Learning with sparse rewards remains a significant challenge in reinforcement
learning (RL), especially when the aim is to train a policy capable of
achieving multiple different goals. To date, the most successful approaches for
dealing with multi-goal, sparse reward environments have been model-free RL
algorithms. In this work we propose PlanGAN, a model-based algorithm
specifically designed for solving multi-goal tasks in environments with sparse
rewards. Our method builds on the fact that any trajectory of experience
collected by an agent contains useful information about how to achieve the
goals observed during that trajectory. We use this to train an ensemble of
conditional generative models (GANs) to generate plausible trajectories that
lead the agent from its current state towards a specified goal. We then combine
these imagined trajectories into a novel planning algorithm in order to achieve
the desired goal as efficiently as possible.
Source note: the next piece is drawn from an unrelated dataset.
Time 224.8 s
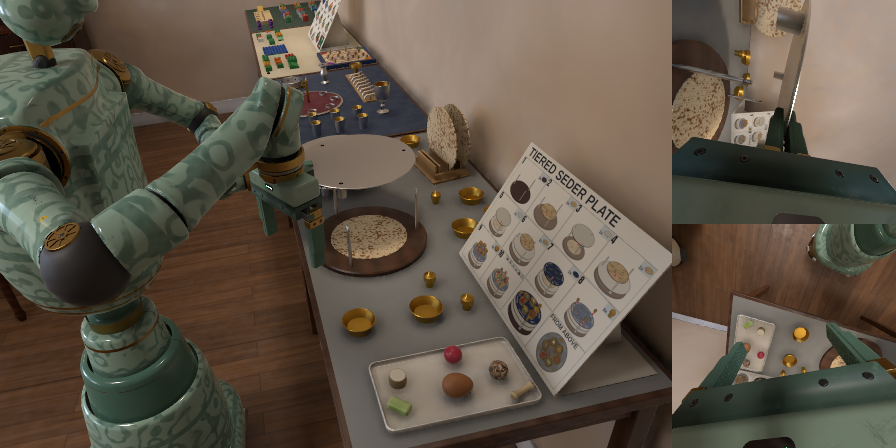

The performance of PlanGAN has
been tested on a number of robotic navigation/manipulation tasks in comparison
with a range of model-free reinforcement learning baselines, including
Hindsight Experience Replay. Our studies indicate that PlanGAN can achieve
comparable performance whilst being around 4-8 times more sample efficient.

本研究提出了 PlanGAN，一种使用模型的算法，专门针对具有稀疏奖励环境的多目标任务进行求解，该算法比最成功的基于无模型 RL 算法的方法在提高 4-8 倍的样本效率下达到可比较的表现。